Ma cosa fare per un immaginario malato, sia in Italia che in Europa? Urge tornare a Immaginare l’immaginario, quarta scena, fabbricando nuovi alfabeti insieme a bambini e ragazzi, lasciandoci ispirare dalla visionarietà dell’arte, prospettando un nuovo modello di città smart, aperta a tecnologie e nuove imprese. Ravenna e la Romagna sono storicamente la terra del fare insieme: è ancora così? E, tale identità, può diventare un modello per l’Europa, in cui sia possibile affermare: «Trasformo, dunque siamo» (quinta scena)? Ce lo chiediamo guardando alla storia industriale e agricola, scommettendo sulla riqualificazione della Darsena, mettendo al centro il lavoro in campo culturale come tasselli di una vocazione al fare insieme italiana ed europea.

Quali sono i progetti infrastrutturali a cui la città intende dare vita (nuove opere, riqualificazione e interventi di conservazione e valorizzazione?
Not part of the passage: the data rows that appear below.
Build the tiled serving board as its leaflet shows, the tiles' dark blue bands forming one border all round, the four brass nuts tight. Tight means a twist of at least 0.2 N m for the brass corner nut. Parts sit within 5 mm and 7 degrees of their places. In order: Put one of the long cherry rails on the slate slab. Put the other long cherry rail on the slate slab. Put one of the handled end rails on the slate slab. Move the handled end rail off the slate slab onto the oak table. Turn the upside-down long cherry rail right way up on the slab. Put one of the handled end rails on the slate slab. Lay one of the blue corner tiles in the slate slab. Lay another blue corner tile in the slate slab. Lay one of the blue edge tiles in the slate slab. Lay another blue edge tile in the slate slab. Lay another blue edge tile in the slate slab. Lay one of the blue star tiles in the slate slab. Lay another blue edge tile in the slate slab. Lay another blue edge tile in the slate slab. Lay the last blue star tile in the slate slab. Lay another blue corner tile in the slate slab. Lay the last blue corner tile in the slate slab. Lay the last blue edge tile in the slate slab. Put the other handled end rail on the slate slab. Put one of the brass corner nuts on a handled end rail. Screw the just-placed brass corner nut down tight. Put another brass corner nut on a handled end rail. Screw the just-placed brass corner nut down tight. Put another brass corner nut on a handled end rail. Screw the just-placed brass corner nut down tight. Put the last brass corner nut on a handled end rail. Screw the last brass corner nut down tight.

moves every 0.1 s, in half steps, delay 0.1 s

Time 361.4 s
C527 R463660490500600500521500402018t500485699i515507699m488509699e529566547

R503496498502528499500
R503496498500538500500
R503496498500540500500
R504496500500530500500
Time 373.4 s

Prevediamo molti interventi di recupero di spazi da destinare ad attività culturali: dal Museo e Parco Archeologico di Classe al Museo Byron dal Museo Dantesco alla Casa dell'Europa nel Palazzo Rasponi delle Teste. E poi tutta la riqualificazione della Darsena di città, 140 ettari tra il centro storico e il mare, per farne un nuovo hub culturale vocato all'innovazione e alla creatività giovanile.


Quale è la vostra strategia di comunicazione?

Abbiamo deciso di adottare una comunicazione che sappia dare voce ai cittadini. Abbiamo per esempio raccolto le parole dei cittadini per avviare un vero processo di partecipazione, di consapevolezza dell’impatto che tale percorso può avere per la città, verificando e registrando il “sentimento” dei ravennati rispetto alla candidatura e registrare che futuro si immaginano per la città. Da questo punto di vista i nostri testimonials sono i cittadini. Certo siamo contenti quando importanti personalità del mondo dell'arte e della cultura ci esprimono il loro apprezzamento e sostegno, ma il nostro sforzo non è teso a costruire gallerie di testimonials, ma semmai a coinvolgere operatori culturali, artisti e cittadini con idee e voglia di fare, siano famosi o no, nel nostro programma.

Quali sono gli effetti di lungo periodo che il progetto auspica di generare a seguito dell'anno dedicato alla manifestazione?


Effetti importanti per la crescita del nostro territorio: sia nelle proposte culturali (dove Ravenna già presenta significative eccellenze) sia nella riqualificazione urbana (il progetto Darsena) sia nei flussi turistici, ma anche nel superamento di quei limiti infrastrutturali che ancor oggi condizionano le possibilità di sviluppo della città.
Ravenna acquisirebbe un riconoscimento internazionale più ampio, un rilancio di visibilità nel panorama europeo e non solo; si avrebbe un periodo di grande fermento che inizierebbe molto prima del 2019 e continuerebbe ben oltre.

 

Sarebbe l’occasione per un “rinascimento” culturale e progettuale, a beneficio di tutto il territorio e di tutte le componenti: privati cittadini, mondo economico, tessuto sociale, turisti. A Ravenna ci crediamo, c'è spinta, c'è motivazione, c'è “fame” di questo titolo che può aiutare a migliorarci e ad affrontare le sfide della contemporaneità.